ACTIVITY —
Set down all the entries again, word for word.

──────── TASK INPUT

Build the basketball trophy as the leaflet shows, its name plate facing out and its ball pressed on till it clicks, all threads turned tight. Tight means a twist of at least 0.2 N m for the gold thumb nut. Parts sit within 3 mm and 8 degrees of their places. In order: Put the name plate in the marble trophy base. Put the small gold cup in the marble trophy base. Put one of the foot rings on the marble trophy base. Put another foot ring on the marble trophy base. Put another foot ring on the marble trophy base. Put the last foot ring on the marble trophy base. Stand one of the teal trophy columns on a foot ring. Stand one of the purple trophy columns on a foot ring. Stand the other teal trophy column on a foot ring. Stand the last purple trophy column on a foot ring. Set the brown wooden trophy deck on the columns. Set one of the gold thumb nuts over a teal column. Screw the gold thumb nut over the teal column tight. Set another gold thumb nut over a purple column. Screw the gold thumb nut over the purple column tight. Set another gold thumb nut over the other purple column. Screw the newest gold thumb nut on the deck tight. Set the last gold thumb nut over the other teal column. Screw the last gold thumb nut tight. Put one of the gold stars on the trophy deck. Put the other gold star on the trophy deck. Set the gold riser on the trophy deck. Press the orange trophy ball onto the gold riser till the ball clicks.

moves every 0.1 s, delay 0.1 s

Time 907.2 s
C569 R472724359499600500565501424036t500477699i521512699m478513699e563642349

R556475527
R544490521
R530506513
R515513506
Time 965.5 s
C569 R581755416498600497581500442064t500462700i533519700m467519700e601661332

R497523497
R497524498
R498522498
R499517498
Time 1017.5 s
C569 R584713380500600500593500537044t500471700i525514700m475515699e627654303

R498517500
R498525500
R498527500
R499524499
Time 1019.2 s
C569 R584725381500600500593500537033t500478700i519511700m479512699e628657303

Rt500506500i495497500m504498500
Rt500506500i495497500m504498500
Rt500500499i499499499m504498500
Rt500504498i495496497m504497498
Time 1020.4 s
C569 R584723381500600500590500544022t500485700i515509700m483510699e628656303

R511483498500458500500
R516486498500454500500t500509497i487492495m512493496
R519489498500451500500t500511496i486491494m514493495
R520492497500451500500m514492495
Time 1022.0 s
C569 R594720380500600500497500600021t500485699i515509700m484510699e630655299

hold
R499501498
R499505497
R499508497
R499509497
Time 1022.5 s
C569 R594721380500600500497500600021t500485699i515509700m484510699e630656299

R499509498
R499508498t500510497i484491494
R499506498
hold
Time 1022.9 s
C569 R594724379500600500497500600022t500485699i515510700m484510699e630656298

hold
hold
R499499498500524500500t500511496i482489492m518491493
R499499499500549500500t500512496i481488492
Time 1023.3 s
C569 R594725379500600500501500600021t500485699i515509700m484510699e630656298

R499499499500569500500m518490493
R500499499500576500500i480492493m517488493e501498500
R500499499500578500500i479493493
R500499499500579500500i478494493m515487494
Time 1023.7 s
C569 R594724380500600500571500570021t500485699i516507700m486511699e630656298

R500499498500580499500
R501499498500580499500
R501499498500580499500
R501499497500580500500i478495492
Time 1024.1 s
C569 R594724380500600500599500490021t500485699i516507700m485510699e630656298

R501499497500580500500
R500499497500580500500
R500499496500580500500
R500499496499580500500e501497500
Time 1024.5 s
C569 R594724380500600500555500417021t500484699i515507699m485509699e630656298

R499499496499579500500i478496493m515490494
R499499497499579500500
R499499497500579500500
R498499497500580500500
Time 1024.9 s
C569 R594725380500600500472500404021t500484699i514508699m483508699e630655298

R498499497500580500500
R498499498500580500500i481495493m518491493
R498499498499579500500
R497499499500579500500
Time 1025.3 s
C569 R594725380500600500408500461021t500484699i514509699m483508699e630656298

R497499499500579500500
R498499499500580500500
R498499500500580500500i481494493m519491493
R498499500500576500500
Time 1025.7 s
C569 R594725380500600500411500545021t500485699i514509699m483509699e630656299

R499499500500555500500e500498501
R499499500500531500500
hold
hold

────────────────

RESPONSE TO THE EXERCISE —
Build the basketball trophy as the leaflet shows, its name plate facing out and its ball pressed on till it clicks, all threads turned tight. Tight means a twist of at least 0.2 N m for the gold thumb nut. Parts sit within 3 mm and 8 degrees of their places. In order: Put the name plate in the marble trophy base. Put the small gold cup in the marble trophy base. Put one of the foot rings on the marble trophy base. Put another foot ring on the marble trophy base. Put another foot ring on the marble trophy base. Put the last foot ring on the marble trophy base. Stand one of the teal trophy columns on a foot ring. Stand one of the purple trophy columns on a foot ring. Stand the other teal trophy column on a foot ring. Stand the last purple trophy column on a foot ring. Set the brown wooden trophy deck on the columns. Set one of the gold thumb nuts over a teal column. Screw the gold thumb nut over the teal column tight. Set another gold thumb nut over a purple column. Screw the gold thumb nut over the purple column tight. Set another gold thumb nut over the other purple column. Screw the newest gold thumb nut on the deck tight. Set the last gold thumb nut over the other teal column. Screw the last gold thumb nut tight. Put one of the gold stars on the trophy deck. Put the other gold star on the trophy deck. Set the gold riser on the trophy deck. Press the orange trophy ball onto the gold riser till the ball clicks.

moves every 0.1 s, delay 0.1 s

Time 907.2 s
C569 R472724359499600500565501424036t500477699i521512699m478513699e563642349

R556475527
R544490521
R530506513
R515513506
Time 965.5 s
C569 R581755416498600497581500442064t500462700i533519700m467519700e601661332

R497523497
R497524498
R498522498
R499517498
Time 1017.5 s
C569 R584713380500600500593500537044t500471700i525514700m475515699e627654303

R498517500
R498525500
R498527500
R499524499
Time 1019.2 s
C569 R584725381500600500593500537033t500478700i519511700m479512699e628657303

Rt500506500i495497500m504498500
Rt500506500i495497500m504498500
Rt500500499i499499499m504498500
Rt500504498i495496497m504497498
Time 1020.4 s
C569 R584723381500600500590500544022t500485700i515509700m483510699e628656303

R511483498500458500500
R516486498500454500500t500509497i487492495m512493496
R519489498500451500500t500511496i486491494m514493495
R520492497500451500500m514492495
Time 1022.0 s
C569 R594720380500600500497500600021t500485699i515509700m484510699e630655299

hold
R499501498
R499505497
R499508497
R499509497
Time 1022.5 s
C569 R594721380500600500497500600021t500485699i515509700m484510699e630656299

R499509498
R499508498t500510497i484491494
R499506498
hold
Time 1022.9 s
C569 R594724379500600500497500600022t500485699i515510700m484510699e630656298

hold
hold
R499499498500524500500t500511496i482489492m518491493
R499499499500549500500t500512496i481488492
Time 1023.3 s
C569 R594725379500600500501500600021t500485699i515509700m484510699e630656298

R499499499500569500500m518490493
R500499499500576500500i480492493m517488493e501498500
R500499499500578500500i479493493
R500499499500579500500i478494493m515487494
Time 1023.7 s
C569 R594724380500600500571500570021t500485699i516507700m486511699e630656298

R500499498500580499500
R501499498500580499500
R501499498500580499500
R501499497500580500500i478495492
Time 1024.1 s
C569 R594724380500600500599500490021t500485699i516507700m485510699e630656298

R501499497500580500500
R500499497500580500500
R500499496500580500500
R500499496499580500500e501497500
Time 1024.5 s
C569 R594724380500600500555500417021t500484699i515507699m485509699e630656298

R499499496499579500500i478496493m515490494
R499499497499579500500
R499499497500579500500
R498499497500580500500
Time 1024.9 s
C569 R594725380500600500472500404021t500484699i514508699m483508699e630655298

R498499497500580500500
R498499498500580500500i481495493m518491493
R498499498499579500500
R497499499500579500500
Time 1025.3 s
C569 R594725380500600500408500461021t500484699i514509699m483508699e630656298

R497499499500579500500
R498499499500580500500
R498499500500580500500i481494493m519491493
R498499500500576500500
Time 1025.7 s
C569 R594725380500600500411500545021t500485699i514509699m483509699e630656299

R499499500500555500500e500498501
R499499500500531500500
hold
hold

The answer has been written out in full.